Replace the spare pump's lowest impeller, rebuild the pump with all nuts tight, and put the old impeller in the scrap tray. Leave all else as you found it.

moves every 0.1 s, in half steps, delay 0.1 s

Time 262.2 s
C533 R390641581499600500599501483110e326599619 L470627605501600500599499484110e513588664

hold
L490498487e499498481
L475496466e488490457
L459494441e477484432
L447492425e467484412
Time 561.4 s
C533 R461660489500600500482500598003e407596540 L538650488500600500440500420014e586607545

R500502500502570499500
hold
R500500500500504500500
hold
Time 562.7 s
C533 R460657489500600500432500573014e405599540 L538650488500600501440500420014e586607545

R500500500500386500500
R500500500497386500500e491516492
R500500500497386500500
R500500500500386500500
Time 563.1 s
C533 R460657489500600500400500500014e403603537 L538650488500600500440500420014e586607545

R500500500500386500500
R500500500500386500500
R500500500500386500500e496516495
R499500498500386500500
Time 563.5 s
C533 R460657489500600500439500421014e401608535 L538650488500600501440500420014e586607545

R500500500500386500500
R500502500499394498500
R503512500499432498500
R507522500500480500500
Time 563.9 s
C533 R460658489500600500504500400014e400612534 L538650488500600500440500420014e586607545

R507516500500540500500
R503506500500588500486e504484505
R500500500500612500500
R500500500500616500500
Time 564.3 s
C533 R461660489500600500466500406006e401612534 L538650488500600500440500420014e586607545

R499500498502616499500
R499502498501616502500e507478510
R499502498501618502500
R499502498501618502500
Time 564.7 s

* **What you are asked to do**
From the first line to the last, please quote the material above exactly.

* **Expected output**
Replace the spare pump's lowest impeller, rebuild the pump with all nuts tight, and put the old impeller in the scrap tray. Leave all else as you found it.

moves every 0.1 s, in half steps, delay 0.1 s

Time 262.2 s
C533 R390641581499600500599501483110e326599619 L470627605501600500599499484110e513588664

hold
L490498487e499498481
L475496466e488490457
L459494441e477484432
L447492425e467484412
Time 561.4 s
C533 R461660489500600500482500598003e407596540 L538650488500600500440500420014e586607545

R500502500502570499500
hold
R500500500500504500500
hold
Time 562.7 s
C533 R460657489500600500432500573014e405599540 L538650488500600501440500420014e586607545

R500500500500386500500
R500500500497386500500e491516492
R500500500497386500500
R500500500500386500500
Time 563.1 s
C533 R460657489500600500400500500014e403603537 L538650488500600500440500420014e586607545

R500500500500386500500
R500500500500386500500
R500500500500386500500e496516495
R499500498500386500500
Time 563.5 s
C533 R460657489500600500439500421014e401608535 L538650488500600501440500420014e586607545

R500500500500386500500
R500502500499394498500
R503512500499432498500
R507522500500480500500
Time 563.9 s
C533 R460658489500600500504500400014e400612534 L538650488500600500440500420014e586607545

R507516500500540500500
R503506500500588500486e504484505
R500500500500612500500
R500500500500616500500
Time 564.3 s
C533 R461660489500600500466500406006e401612534 L538650488500600500440500420014e586607545

R499500498502616499500
R499502498501616502500e507478510
R499502498501618502500
R499502498501618502500
Time 564.7 s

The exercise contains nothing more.